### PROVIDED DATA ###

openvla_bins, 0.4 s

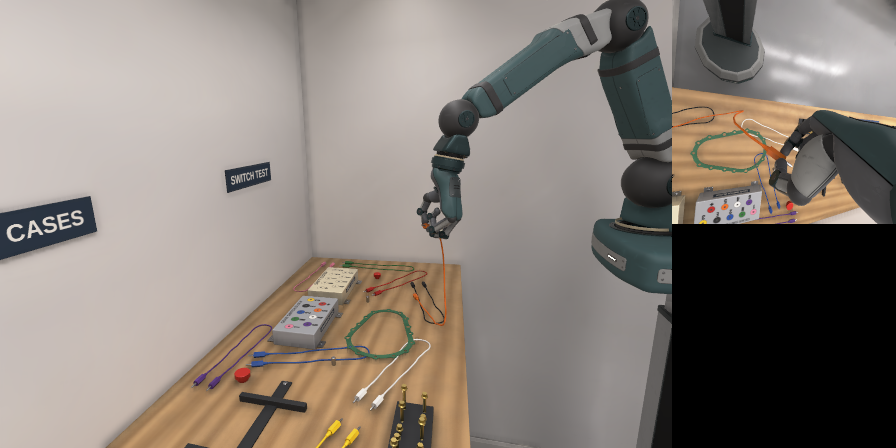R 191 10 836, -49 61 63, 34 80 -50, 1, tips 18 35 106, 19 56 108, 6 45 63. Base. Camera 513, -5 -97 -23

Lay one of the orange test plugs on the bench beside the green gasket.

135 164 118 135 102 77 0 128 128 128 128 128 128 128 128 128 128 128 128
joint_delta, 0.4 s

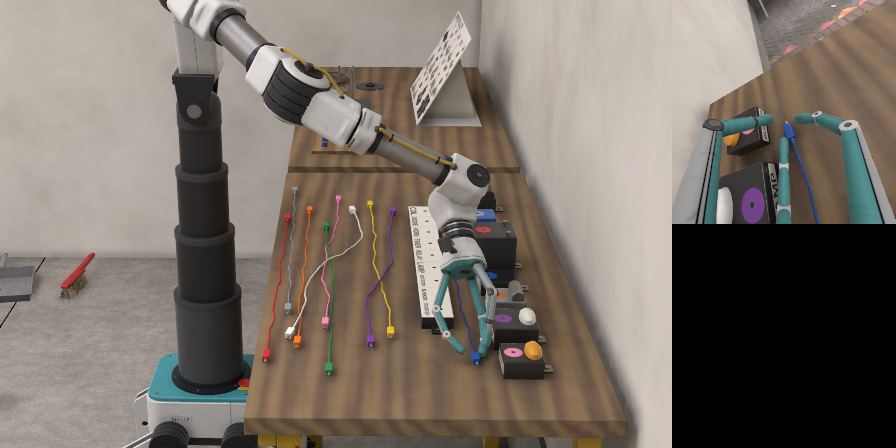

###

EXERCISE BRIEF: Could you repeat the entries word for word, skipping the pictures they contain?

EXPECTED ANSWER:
openvla_bins, 0.4 s

R 191 10 836, -49 61 63, 34 80 -50, 1, tips 18 35 106, 19 56 108, 6 45 63. Base. Camera 513, -5 -97 -23

Lay one of the orange test plugs on the bench beside the green gasket.

135 164 118 135 102 77 0 128 128 128 128 128 128 128 128 128 128 128 128
joint_delta, 0.4 s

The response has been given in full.